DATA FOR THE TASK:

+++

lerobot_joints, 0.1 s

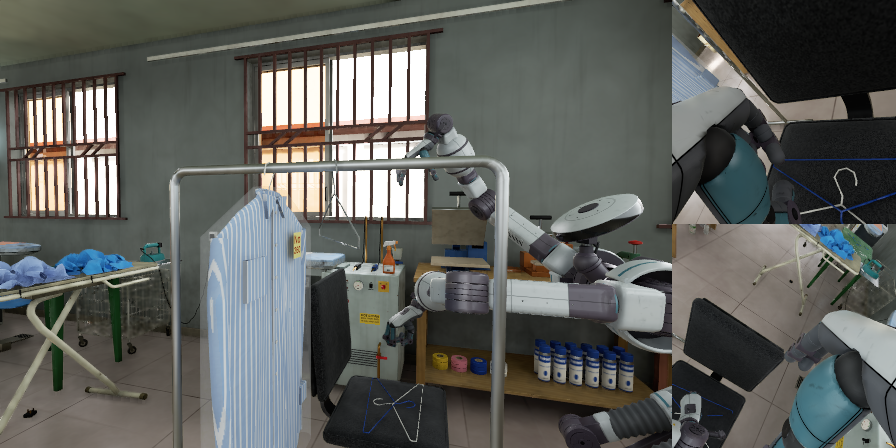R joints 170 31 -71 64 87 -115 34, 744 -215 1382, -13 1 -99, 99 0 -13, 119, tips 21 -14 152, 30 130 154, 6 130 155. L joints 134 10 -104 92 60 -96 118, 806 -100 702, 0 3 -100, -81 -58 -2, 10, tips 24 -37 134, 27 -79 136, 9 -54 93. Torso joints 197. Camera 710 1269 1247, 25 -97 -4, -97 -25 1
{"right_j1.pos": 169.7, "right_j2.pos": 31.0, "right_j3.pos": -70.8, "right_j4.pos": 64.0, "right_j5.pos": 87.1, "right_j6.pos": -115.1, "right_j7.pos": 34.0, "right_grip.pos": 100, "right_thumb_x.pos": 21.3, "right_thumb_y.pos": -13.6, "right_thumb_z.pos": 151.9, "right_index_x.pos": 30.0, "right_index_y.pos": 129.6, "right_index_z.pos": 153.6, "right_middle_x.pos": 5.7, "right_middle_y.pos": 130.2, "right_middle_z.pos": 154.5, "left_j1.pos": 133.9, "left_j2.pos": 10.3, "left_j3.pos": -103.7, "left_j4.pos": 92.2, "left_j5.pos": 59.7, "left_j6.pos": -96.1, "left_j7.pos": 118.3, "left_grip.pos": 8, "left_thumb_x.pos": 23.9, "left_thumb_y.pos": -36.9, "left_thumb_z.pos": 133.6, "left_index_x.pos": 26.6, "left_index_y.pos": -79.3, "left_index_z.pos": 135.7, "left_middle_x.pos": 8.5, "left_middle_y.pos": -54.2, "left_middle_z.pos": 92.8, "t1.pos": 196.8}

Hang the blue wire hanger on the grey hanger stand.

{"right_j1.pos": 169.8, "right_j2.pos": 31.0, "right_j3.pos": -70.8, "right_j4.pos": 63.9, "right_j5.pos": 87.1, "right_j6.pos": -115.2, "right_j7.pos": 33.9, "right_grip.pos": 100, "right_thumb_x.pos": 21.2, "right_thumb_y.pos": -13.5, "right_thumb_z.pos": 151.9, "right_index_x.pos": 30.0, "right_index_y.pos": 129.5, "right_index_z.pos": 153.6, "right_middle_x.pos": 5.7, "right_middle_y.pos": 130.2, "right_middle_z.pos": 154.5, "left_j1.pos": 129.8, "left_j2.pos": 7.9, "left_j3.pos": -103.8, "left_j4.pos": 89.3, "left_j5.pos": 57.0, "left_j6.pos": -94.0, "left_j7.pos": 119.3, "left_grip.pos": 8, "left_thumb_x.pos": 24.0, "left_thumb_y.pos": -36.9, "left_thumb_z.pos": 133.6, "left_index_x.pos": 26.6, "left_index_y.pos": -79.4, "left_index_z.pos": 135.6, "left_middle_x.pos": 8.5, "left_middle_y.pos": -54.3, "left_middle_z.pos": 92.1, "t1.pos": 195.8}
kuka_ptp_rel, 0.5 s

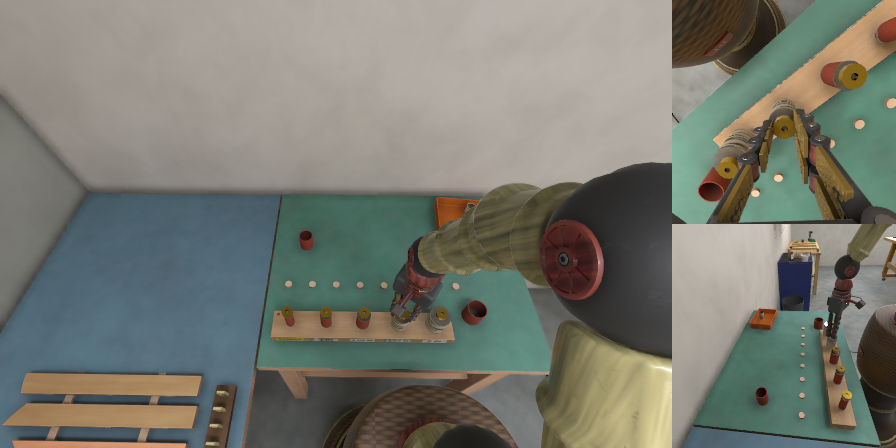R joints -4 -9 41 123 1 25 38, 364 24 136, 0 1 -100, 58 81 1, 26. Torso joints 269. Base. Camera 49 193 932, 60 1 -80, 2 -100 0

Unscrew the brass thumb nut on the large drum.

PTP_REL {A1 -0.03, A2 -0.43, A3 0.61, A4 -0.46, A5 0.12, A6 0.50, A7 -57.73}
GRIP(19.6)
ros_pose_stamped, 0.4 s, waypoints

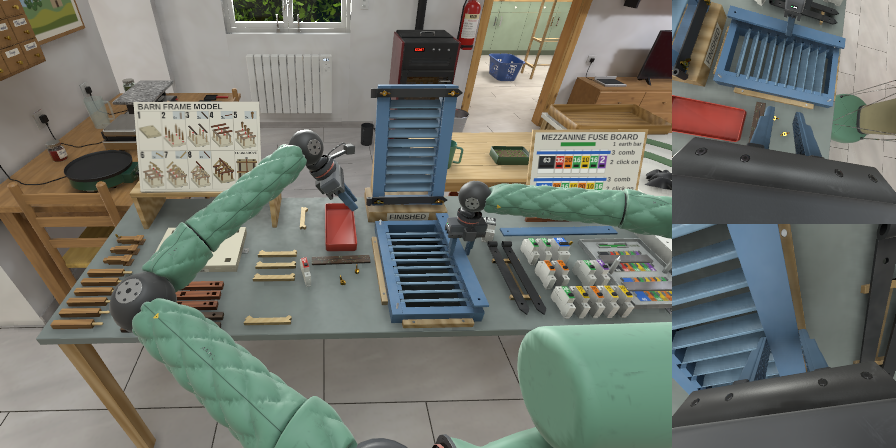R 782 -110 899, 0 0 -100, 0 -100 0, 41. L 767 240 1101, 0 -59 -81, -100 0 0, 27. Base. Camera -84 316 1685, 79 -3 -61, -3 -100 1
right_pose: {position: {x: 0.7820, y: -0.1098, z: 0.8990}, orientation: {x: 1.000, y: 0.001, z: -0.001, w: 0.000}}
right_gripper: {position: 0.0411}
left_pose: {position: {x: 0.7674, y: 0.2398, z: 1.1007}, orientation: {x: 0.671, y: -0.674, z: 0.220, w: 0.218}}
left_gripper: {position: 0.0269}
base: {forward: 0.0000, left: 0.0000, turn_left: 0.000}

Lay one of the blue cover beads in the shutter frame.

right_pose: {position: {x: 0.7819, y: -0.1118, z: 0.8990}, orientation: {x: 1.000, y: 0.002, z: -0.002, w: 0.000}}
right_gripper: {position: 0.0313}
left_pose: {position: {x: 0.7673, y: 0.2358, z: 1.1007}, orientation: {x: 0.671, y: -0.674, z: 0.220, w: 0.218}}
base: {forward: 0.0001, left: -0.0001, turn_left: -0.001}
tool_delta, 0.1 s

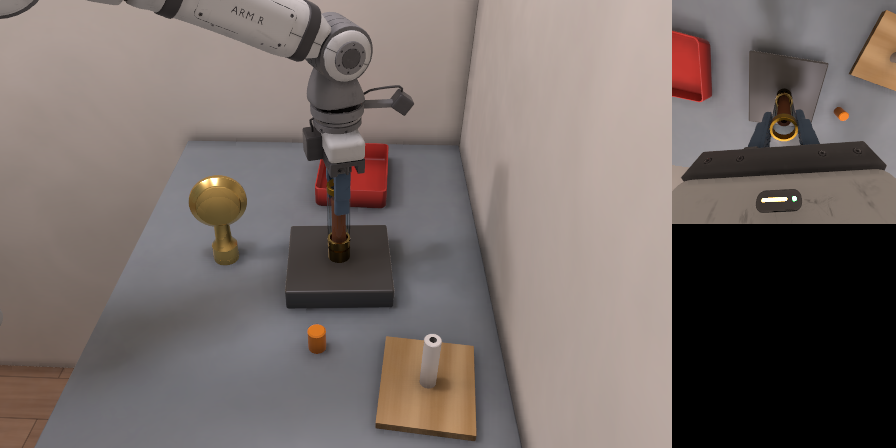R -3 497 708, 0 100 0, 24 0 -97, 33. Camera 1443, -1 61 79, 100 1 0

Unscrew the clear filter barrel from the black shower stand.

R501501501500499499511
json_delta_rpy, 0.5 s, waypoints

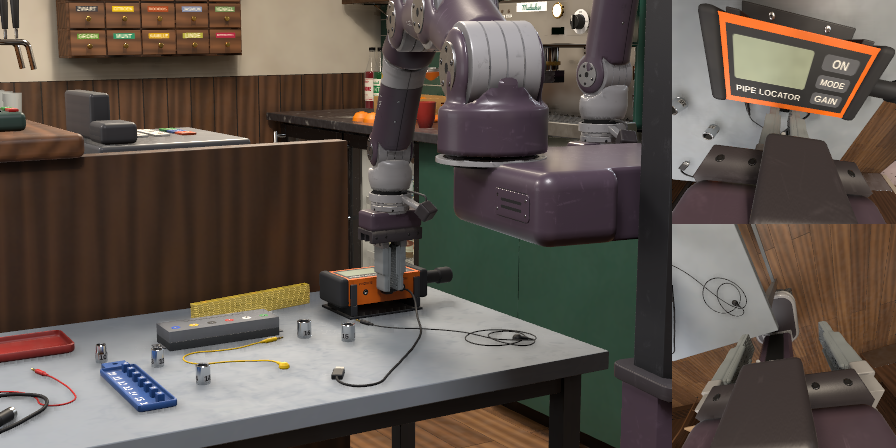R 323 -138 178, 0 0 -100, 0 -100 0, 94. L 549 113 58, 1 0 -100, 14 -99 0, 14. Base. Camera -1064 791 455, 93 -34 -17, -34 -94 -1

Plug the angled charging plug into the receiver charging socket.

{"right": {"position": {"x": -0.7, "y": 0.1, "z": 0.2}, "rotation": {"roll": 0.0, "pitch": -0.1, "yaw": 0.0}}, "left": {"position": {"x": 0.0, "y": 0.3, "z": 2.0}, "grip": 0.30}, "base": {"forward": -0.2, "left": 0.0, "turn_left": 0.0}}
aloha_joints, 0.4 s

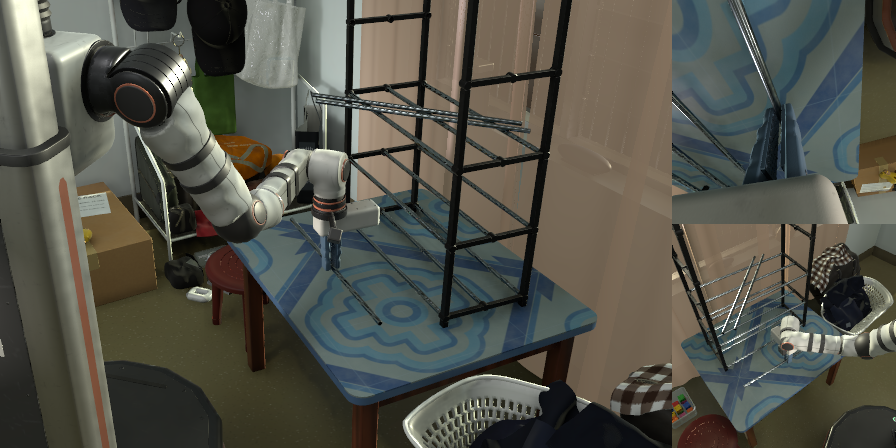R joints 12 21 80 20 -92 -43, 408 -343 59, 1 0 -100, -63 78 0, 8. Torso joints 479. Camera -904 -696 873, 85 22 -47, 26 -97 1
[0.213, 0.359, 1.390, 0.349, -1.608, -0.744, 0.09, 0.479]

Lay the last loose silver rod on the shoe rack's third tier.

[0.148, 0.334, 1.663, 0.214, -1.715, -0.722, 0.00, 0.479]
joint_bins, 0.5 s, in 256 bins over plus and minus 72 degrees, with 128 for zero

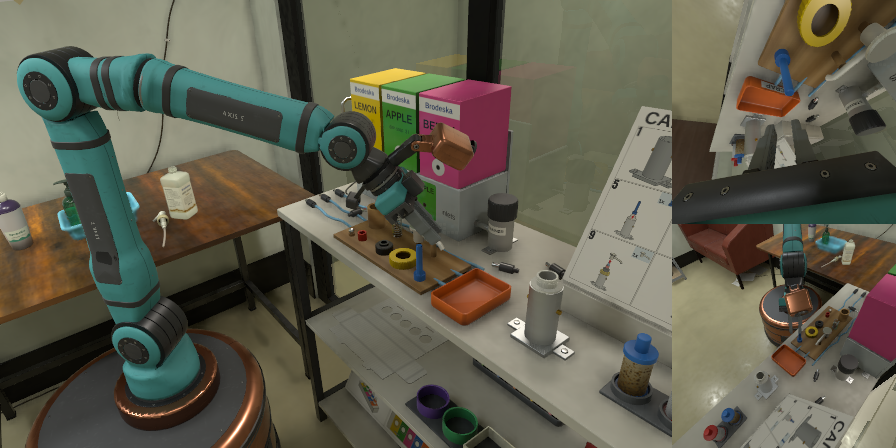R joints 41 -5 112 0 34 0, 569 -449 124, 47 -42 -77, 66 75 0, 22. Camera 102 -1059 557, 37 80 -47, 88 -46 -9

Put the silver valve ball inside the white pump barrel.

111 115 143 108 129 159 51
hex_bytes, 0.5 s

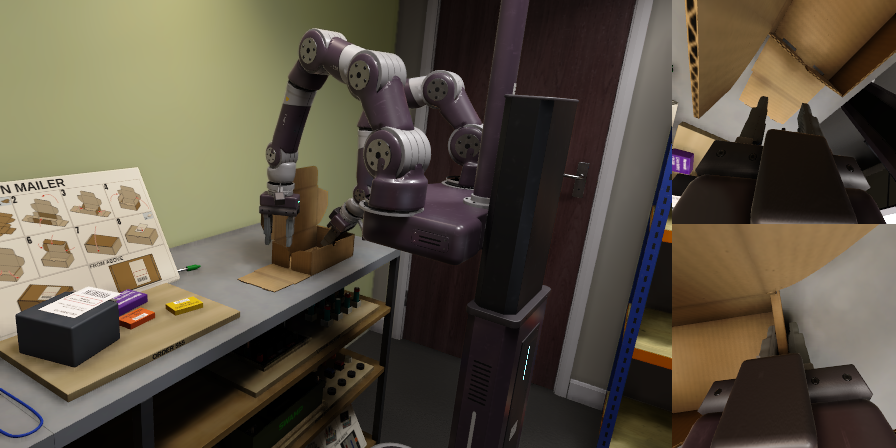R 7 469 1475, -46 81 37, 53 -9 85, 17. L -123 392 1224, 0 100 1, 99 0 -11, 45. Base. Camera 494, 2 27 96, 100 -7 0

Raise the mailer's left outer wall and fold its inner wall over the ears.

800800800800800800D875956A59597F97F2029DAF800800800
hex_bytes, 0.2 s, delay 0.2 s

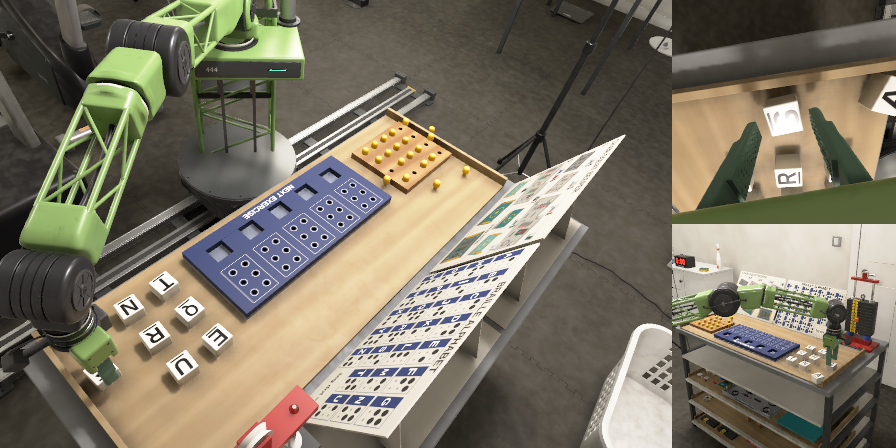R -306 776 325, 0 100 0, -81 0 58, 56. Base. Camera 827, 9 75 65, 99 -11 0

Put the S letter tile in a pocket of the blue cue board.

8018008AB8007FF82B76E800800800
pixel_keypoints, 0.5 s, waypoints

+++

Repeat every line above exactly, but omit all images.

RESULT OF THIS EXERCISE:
lerobot_joints, 0.1 s

R joints 170 31 -71 64 87 -115 34, 744 -215 1382, -13 1 -99, 99 0 -13, 119, tips 21 -14 152, 30 130 154, 6 130 155. L joints 134 10 -104 92 60 -96 118, 806 -100 702, 0 3 -100, -81 -58 -2, 10, tips 24 -37 134, 27 -79 136, 9 -54 93. Torso joints 197. Camera 710 1269 1247, 25 -97 -4, -97 -25 1
{"right_j1.pos": 169.7, "right_j2.pos": 31.0, "right_j3.pos": -70.8, "right_j4.pos": 64.0, "right_j5.pos": 87.1, "right_j6.pos": -115.1, "right_j7.pos": 34.0, "right_grip.pos": 100, "right_thumb_x.pos": 21.3, "right_thumb_y.pos": -13.6, "right_thumb_z.pos": 151.9, "right_index_x.pos": 30.0, "right_index_y.pos": 129.6, "right_index_z.pos": 153.6, "right_middle_x.pos": 5.7, "right_middle_y.pos": 130.2, "right_middle_z.pos": 154.5, "left_j1.pos": 133.9, "left_j2.pos": 10.3, "left_j3.pos": -103.7, "left_j4.pos": 92.2, "left_j5.pos": 59.7, "left_j6.pos": -96.1, "left_j7.pos": 118.3, "left_grip.pos": 8, "left_thumb_x.pos": 23.9, "left_thumb_y.pos": -36.9, "left_thumb_z.pos": 133.6, "left_index_x.pos": 26.6, "left_index_y.pos": -79.3, "left_index_z.pos": 135.7, "left_middle_x.pos": 8.5, "left_middle_y.pos": -54.2, "left_middle_z.pos": 92.8, "t1.pos": 196.8}

Hang the blue wire hanger on the grey hanger stand.

{"right_j1.pos": 169.8, "right_j2.pos": 31.0, "right_j3.pos": -70.8, "right_j4.pos": 63.9, "right_j5.pos": 87.1, "right_j6.pos": -115.2, "right_j7.pos": 33.9, "right_grip.pos": 100, "right_thumb_x.pos": 21.2, "right_thumb_y.pos": -13.5, "right_thumb_z.pos": 151.9, "right_index_x.pos": 30.0, "right_index_y.pos": 129.5, "right_index_z.pos": 153.6, "right_middle_x.pos": 5.7, "right_middle_y.pos": 130.2, "right_middle_z.pos": 154.5, "left_j1.pos": 129.8, "left_j2.pos": 7.9, "left_j3.pos": -103.8, "left_j4.pos": 89.3, "left_j5.pos": 57.0, "left_j6.pos": -94.0, "left_j7.pos": 119.3, "left_grip.pos": 8, "left_thumb_x.pos": 24.0, "left_thumb_y.pos": -36.9, "left_thumb_z.pos": 133.6, "left_index_x.pos": 26.6, "left_index_y.pos": -79.4, "left_index_z.pos": 135.6, "left_middle_x.pos": 8.5, "left_middle_y.pos": -54.3, "left_middle_z.pos": 92.1, "t1.pos": 195.8}
kuka_ptp_rel, 0.5 s

R joints -4 -9 41 123 1 25 38, 364 24 136, 0 1 -100, 58 81 1, 26. Torso joints 269. Base. Camera 49 193 932, 60 1 -80, 2 -100 0

Unscrew the brass thumb nut on the large drum.

PTP_REL {A1 -0.03, A2 -0.43, A3 0.61, A4 -0.46, A5 0.12, A6 0.50, A7 -57.73}
GRIP(19.6)
ros_pose_stamped, 0.4 s, waypoints

R 782 -110 899, 0 0 -100, 0 -100 0, 41. L 767 240 1101, 0 -59 -81, -100 0 0, 27. Base. Camera -84 316 1685, 79 -3 -61, -3 -100 1
right_pose: {position: {x: 0.7820, y: -0.1098, z: 0.8990}, orientation: {x: 1.000, y: 0.001, z: -0.001, w: 0.000}}
right_gripper: {position: 0.0411}
left_pose: {position: {x: 0.7674, y: 0.2398, z: 1.1007}, orientation: {x: 0.671, y: -0.674, z: 0.220, w: 0.218}}
left_gripper: {position: 0.0269}
base: {forward: 0.0000, left: 0.0000, turn_left: 0.000}

Lay one of the blue cover beads in the shutter frame.

right_pose: {position: {x: 0.7819, y: -0.1118, z: 0.8990}, orientation: {x: 1.000, y: 0.002, z: -0.002, w: 0.000}}
right_gripper: {position: 0.0313}
left_pose: {position: {x: 0.7673, y: 0.2358, z: 1.1007}, orientation: {x: 0.671, y: -0.674, z: 0.220, w: 0.218}}
base: {forward: 0.0001, left: -0.0001, turn_left: -0.001}
tool_delta, 0.1 s

R -3 497 708, 0 100 0, 24 0 -97, 33. Camera 1443, -1 61 79, 100 1 0

Unscrew the clear filter barrel from the black shower stand.

R501501501500499499511
json_delta_rpy, 0.5 s, waypoints

R 323 -138 178, 0 0 -100, 0 -100 0, 94. L 549 113 58, 1 0 -100, 14 -99 0, 14. Base. Camera -1064 791 455, 93 -34 -17, -34 -94 -1

Plug the angled charging plug into the receiver charging socket.

{"right": {"position": {"x": -0.7, "y": 0.1, "z": 0.2}, "rotation": {"roll": 0.0, "pitch": -0.1, "yaw": 0.0}}, "left": {"position": {"x": 0.0, "y": 0.3, "z": 2.0}, "grip": 0.30}, "base": {"forward": -0.2, "left": 0.0, "turn_left": 0.0}}
aloha_joints, 0.4 s

R joints 12 21 80 20 -92 -43, 408 -343 59, 1 0 -100, -63 78 0, 8. Torso joints 479. Camera -904 -696 873, 85 22 -47, 26 -97 1
[0.213, 0.359, 1.390, 0.349, -1.608, -0.744, 0.09, 0.479]

Lay the last loose silver rod on the shoe rack's third tier.

[0.148, 0.334, 1.663, 0.214, -1.715, -0.722, 0.00, 0.479]
joint_bins, 0.5 s, in 256 bins over plus and minus 72 degrees, with 128 for zero

R joints 41 -5 112 0 34 0, 569 -449 124, 47 -42 -77, 66 75 0, 22. Camera 102 -1059 557, 37 80 -47, 88 -46 -9

Put the silver valve ball inside the white pump barrel.

111 115 143 108 129 159 51
hex_bytes, 0.5 s

R 7 469 1475, -46 81 37, 53 -9 85, 17. L -123 392 1224, 0 100 1, 99 0 -11, 45. Base. Camera 494, 2 27 96, 100 -7 0

Raise the mailer's left outer wall and fold its inner wall over the ears.

800800800800800800D875956A59597F97F2029DAF800800800
hex_bytes, 0.2 s, delay 0.2 s

R -306 776 325, 0 100 0, -81 0 58, 56. Base. Camera 827, 9 75 65, 99 -11 0

Put the S letter tile in a pocket of the blue cue board.

8018008AB8007FF82B76E800800800
pixel_keypoints, 0.5 s, waypoints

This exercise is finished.